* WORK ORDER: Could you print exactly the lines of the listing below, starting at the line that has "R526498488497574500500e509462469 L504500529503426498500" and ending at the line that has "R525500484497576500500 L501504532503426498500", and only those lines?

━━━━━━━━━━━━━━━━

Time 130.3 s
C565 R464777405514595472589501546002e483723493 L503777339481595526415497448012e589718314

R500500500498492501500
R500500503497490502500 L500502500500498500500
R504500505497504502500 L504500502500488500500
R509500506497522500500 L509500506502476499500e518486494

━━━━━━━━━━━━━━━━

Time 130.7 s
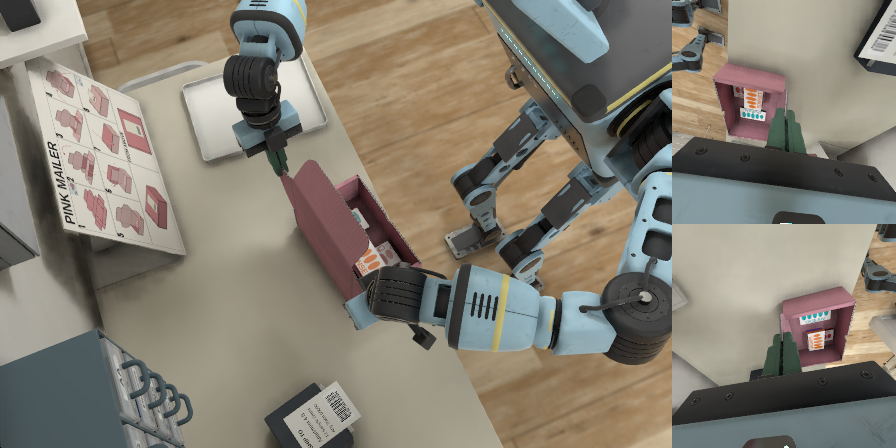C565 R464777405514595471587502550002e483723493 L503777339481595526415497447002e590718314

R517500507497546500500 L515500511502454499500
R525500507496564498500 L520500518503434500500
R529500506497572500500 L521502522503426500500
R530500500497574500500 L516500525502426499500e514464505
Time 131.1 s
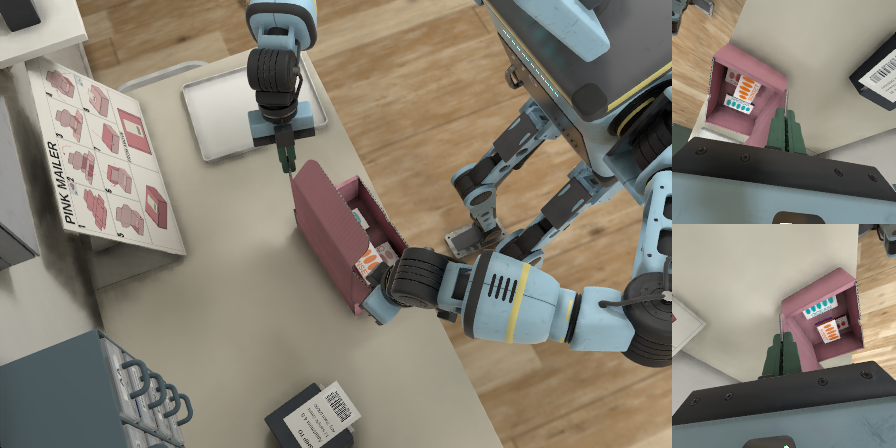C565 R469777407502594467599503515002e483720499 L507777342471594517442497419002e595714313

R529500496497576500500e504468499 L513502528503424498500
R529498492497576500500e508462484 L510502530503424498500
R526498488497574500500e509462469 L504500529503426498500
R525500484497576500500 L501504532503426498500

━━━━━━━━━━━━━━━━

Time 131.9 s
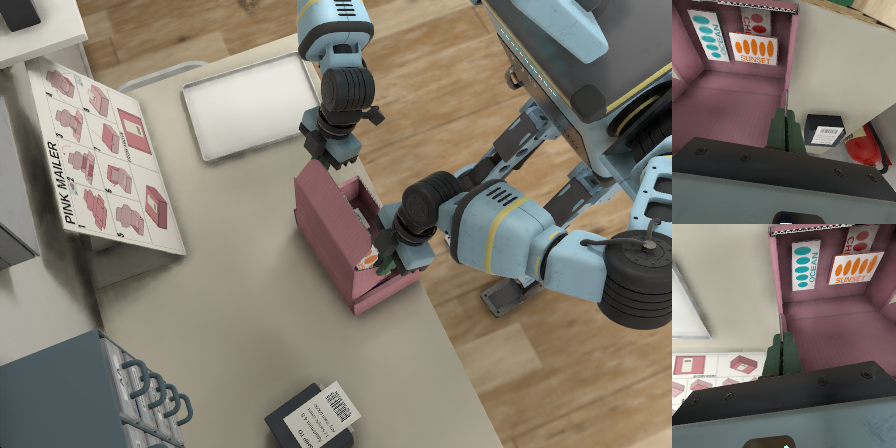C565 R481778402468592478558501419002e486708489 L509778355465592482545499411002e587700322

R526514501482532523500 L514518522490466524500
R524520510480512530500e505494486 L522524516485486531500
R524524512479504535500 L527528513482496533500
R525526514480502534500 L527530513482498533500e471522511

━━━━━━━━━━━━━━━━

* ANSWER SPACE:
R526498488497574500500e509462469 L504500529503426498500
R525500484497576500500 L501504532503426498500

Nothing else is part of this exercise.